Apple is making great market gains and the share price and financial health of the company are reflecting that fact. Simple fact is they haven't done anything illegal and THAT is why they won't get punished for it. All of this clamor is from competitors who are realizing the tables are turning on them and they are hoping government intervention will bail them out.
Call me in 10 years when you've been burned horribly, I'll have the worlds smallest open source violin playing a sad song just for you.
It's going to have to be a pretty special computer to still be in use in 10 years time...
It may be true that it would be difficult to prove that Apple holds any kind of monopoly power. An exception would be monopoly power on Apple compatible PCs and Phone. And yes, they can be proven to be separate markets for antitrust purposes. Not yet perhaps. The Psystar case lost primarily because Psystar was violating copyright laws. And a antitrust argument is not a defense against that regardless of what they did.
But, the real problem is that antitrust authorities simply do not care to enforce antitrust law.
You can make up stories about antitrust has changed Microsoft but Microsoft still illegally bundles IE with the OS. And, yes, the US Appellate Court decided that commingling code between the OS and IE was in fact illegal. But, the stupid US DOJ acted to make sure that the illegal acts continued unabated. And today IE is still illegally commingled with OS code. (Not once did Microsoft uncommingle the code).
Then along comes the EU Commission and they do nothing either.
Sure, there is a ballot screen but IE remains a forced purchase by anyone foolish enough to use any Microsoft product.

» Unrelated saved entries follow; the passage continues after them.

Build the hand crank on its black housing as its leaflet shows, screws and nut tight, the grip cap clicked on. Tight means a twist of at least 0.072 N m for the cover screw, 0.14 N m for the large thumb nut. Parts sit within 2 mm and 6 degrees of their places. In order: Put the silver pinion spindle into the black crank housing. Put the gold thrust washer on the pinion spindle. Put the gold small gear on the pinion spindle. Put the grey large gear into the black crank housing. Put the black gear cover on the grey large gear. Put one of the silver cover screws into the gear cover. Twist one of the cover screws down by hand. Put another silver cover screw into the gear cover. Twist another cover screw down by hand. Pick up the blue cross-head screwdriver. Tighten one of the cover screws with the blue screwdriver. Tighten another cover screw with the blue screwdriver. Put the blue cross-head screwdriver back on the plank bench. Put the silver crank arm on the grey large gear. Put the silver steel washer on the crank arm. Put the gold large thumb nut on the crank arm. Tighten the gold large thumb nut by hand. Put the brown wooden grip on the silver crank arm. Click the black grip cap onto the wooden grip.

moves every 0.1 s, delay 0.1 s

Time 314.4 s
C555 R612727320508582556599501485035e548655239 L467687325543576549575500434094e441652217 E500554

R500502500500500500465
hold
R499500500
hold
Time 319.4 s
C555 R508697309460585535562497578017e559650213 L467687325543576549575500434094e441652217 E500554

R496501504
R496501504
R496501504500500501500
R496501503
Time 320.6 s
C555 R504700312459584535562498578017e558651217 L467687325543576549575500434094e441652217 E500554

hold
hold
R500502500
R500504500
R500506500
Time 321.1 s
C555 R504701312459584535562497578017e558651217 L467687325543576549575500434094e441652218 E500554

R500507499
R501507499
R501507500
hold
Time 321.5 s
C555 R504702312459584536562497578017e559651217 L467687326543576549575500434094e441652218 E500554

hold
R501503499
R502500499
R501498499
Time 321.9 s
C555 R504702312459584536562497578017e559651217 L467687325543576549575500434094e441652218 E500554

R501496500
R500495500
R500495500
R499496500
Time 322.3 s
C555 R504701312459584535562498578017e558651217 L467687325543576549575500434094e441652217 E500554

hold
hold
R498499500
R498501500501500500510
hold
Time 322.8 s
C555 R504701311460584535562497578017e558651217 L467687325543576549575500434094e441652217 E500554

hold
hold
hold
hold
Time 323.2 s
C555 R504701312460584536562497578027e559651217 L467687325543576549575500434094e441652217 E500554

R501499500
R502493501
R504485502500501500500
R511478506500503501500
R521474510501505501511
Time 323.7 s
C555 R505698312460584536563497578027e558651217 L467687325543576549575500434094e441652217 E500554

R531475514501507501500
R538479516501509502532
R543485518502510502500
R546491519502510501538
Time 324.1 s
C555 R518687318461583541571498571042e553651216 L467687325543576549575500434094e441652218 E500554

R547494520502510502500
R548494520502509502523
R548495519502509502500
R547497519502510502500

And that illegal act precludes any possibility of a fair and open market for browsers ever. Not until the OS monopoly goes away can any fair and open market exist.
So if you have two antitrust authorities so stupid so as not to even understand what they do and then fail completely to stop Microsoft's illegal conduct, there is no doubt that Apple will engage in illegal activities as well. Apple lawyers know that antitrust authorities can simply be bought. Or, persuaded politically. However you want to describe the complete failure to block Microsoft from forcing the sale of IE upon everyone in the marketplace.
And yes, you can argue that Apple does not even have monopoly power. Yet, anyway. They do in Apple PCs. PCs that run the Apple OS. That is a monopoly.
The question remains how effective such power actually is.
If Apple blocks Google ads on the iProducts, those products lose value. As stated in the article, the Android OS is ready to serve as a ready substitute for the Apple OS on phones. And that is likely to be the result. And the more arrogant Apple appears the quicker Android will take over the marketplace. I doubt that any technology alone is going to be significant enough to maintain the market power Apple thinks it has. As the ads say, without restrictions, droid does.
It is really sad it see ignorant antitrust authorities in the US and the EU. Pure stupidity on their part. It encourages not only Microsoft to continue illegal practics but also tells Apple that the authorities are just not relevant. And they are not. Microsoft continues to forced sale of IE upon everyone. And there is no developer anywhere on the planet that can not understand what those forced sales might mean to their code. NOBODY can be so stupid not to understand that.
Got a product to sell? Get a monopolist to force everyone to buy it. No problem. No marketing required. No intelligence either. In the product or the marketing. Just force all of the idiots to buy it. If you have a copy of IE anyway, you are an idiot. You paid cash money for IE and your opinion simply does not matter.
What a job if you can get it? Just force all the idiots to pay cash for your product. And all of the idiots do precisely that. Cash goes out. IE shows up.
You can blame Apple for seeing the obvious. Authorites do nothing if you can buy them off.
"but Microsoft still illegally bundles IE with the OS"
How is this illegal in today's networked world? An OS without a browser is useless. For the end user the browser is more or less the OS nowadays. That's why Google is working on Chrome and Chrome OS. MS don't prevent you from installing other software. They don't prevent you from installing Google search which uses Google's Ad system do they? Apple does.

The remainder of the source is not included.